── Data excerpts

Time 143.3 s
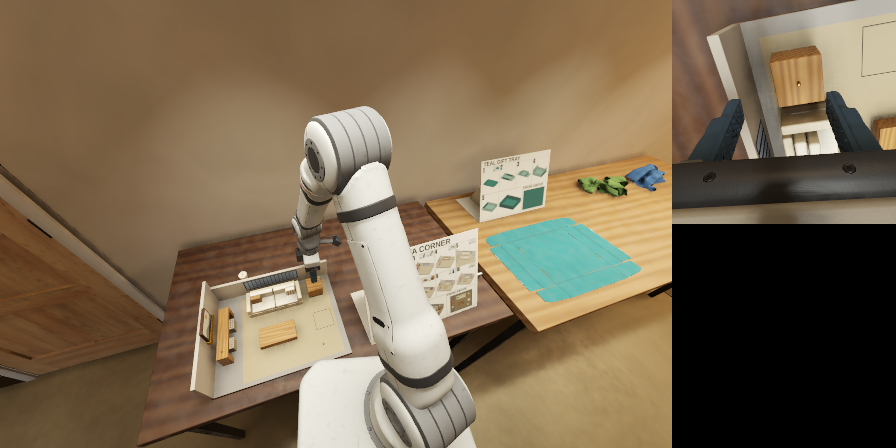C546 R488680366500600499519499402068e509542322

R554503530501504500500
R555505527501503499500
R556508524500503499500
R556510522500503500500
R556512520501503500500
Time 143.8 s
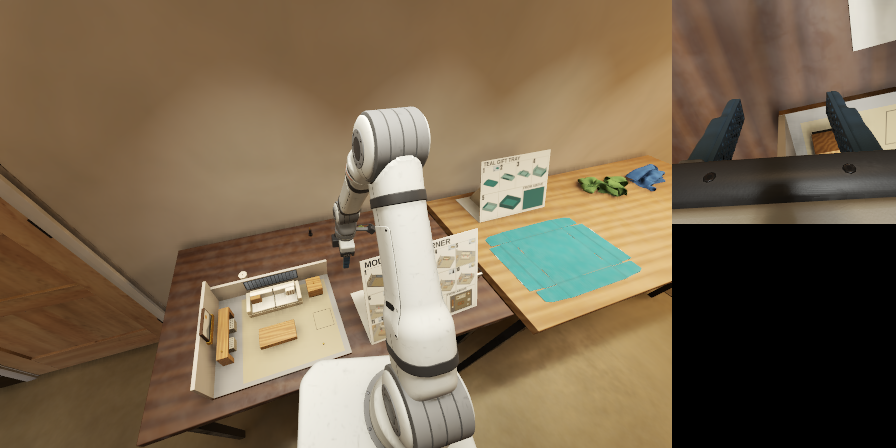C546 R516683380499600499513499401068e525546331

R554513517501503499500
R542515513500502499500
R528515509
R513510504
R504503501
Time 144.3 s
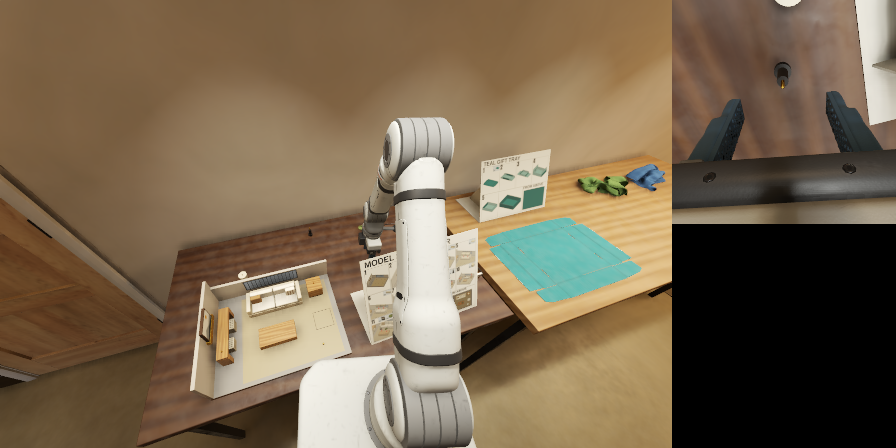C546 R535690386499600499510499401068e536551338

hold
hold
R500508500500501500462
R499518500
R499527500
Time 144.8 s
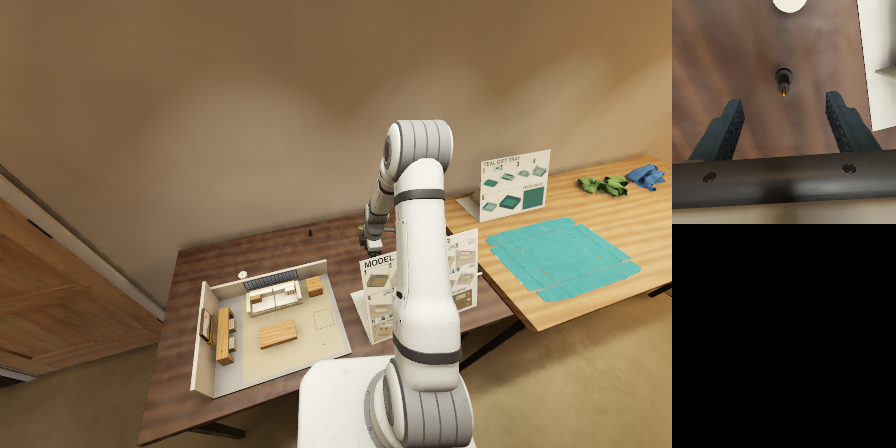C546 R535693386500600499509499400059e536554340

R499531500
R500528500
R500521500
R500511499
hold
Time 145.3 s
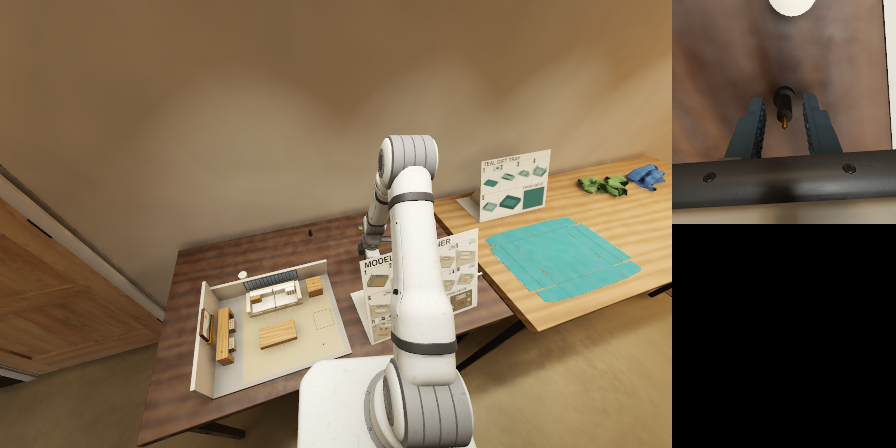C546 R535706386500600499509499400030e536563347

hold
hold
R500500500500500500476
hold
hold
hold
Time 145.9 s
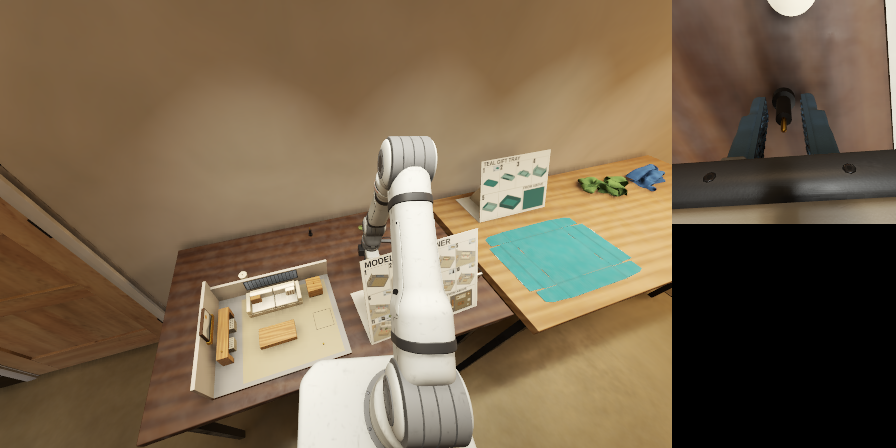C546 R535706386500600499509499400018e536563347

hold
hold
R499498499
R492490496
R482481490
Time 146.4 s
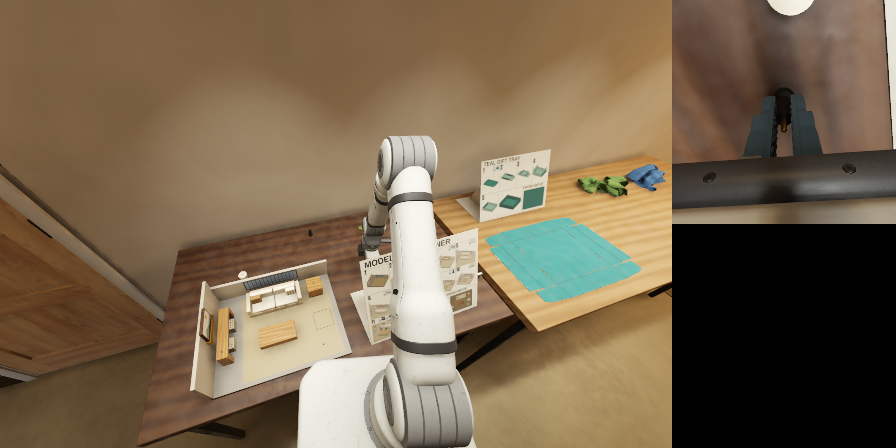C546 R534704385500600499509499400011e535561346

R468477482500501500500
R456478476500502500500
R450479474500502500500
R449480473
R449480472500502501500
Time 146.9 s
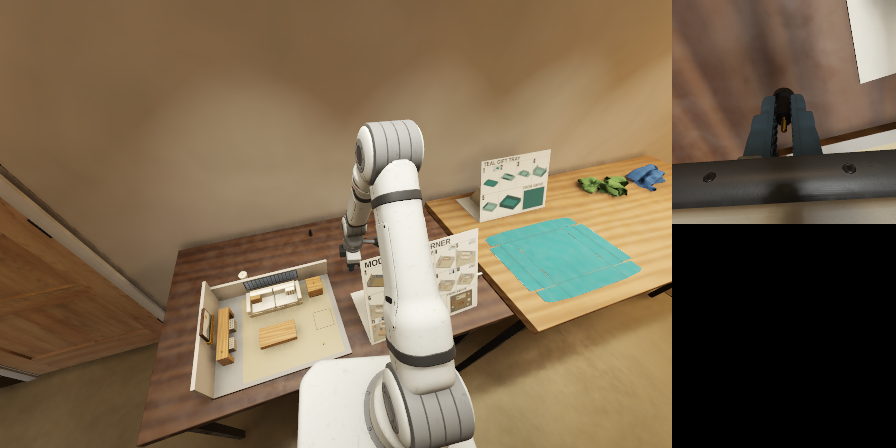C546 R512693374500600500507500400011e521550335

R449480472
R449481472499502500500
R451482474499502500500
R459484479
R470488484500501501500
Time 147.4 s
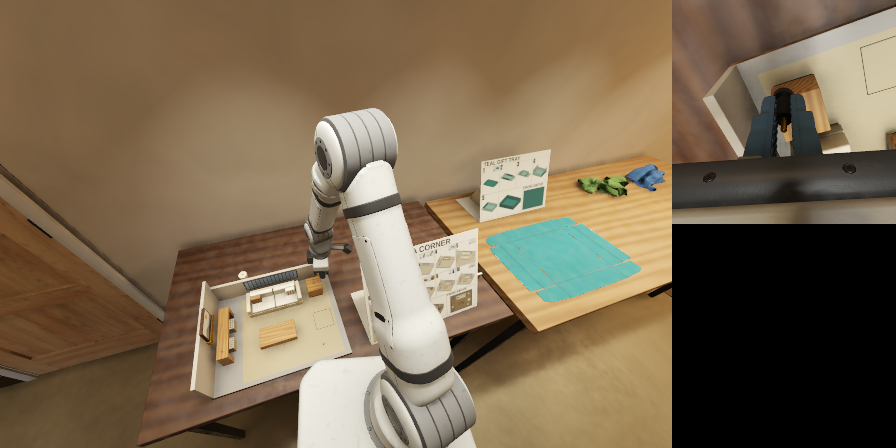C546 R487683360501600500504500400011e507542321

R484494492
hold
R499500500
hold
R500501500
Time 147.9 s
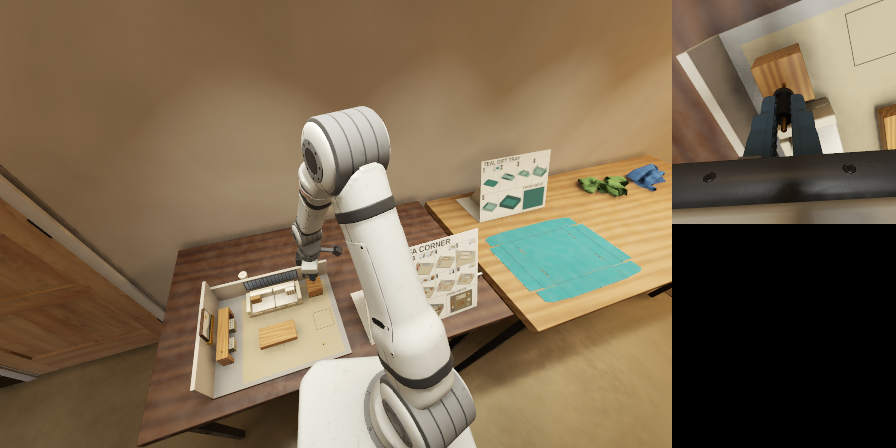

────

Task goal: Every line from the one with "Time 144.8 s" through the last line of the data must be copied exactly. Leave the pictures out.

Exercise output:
Time 144.8 s
C546 R535693386500600499509499400059e536554340

R499531500
R500528500
R500521500
R500511499
hold
Time 145.3 s
C546 R535706386500600499509499400030e536563347

hold
hold
R500500500500500500476
hold
hold
hold
Time 145.9 s
C546 R535706386500600499509499400018e536563347

hold
hold
R499498499
R492490496
R482481490
Time 146.4 s
C546 R534704385500600499509499400011e535561346

R468477482500501500500
R456478476500502500500
R450479474500502500500
R449480473
R449480472500502501500
Time 146.9 s
C546 R512693374500600500507500400011e521550335

R449480472
R449481472499502500500
R451482474499502500500
R459484479
R470488484500501501500
Time 147.4 s
C546 R487683360501600500504500400011e507542321

R484494492
hold
R499500500
hold
R500501500
Time 147.9 s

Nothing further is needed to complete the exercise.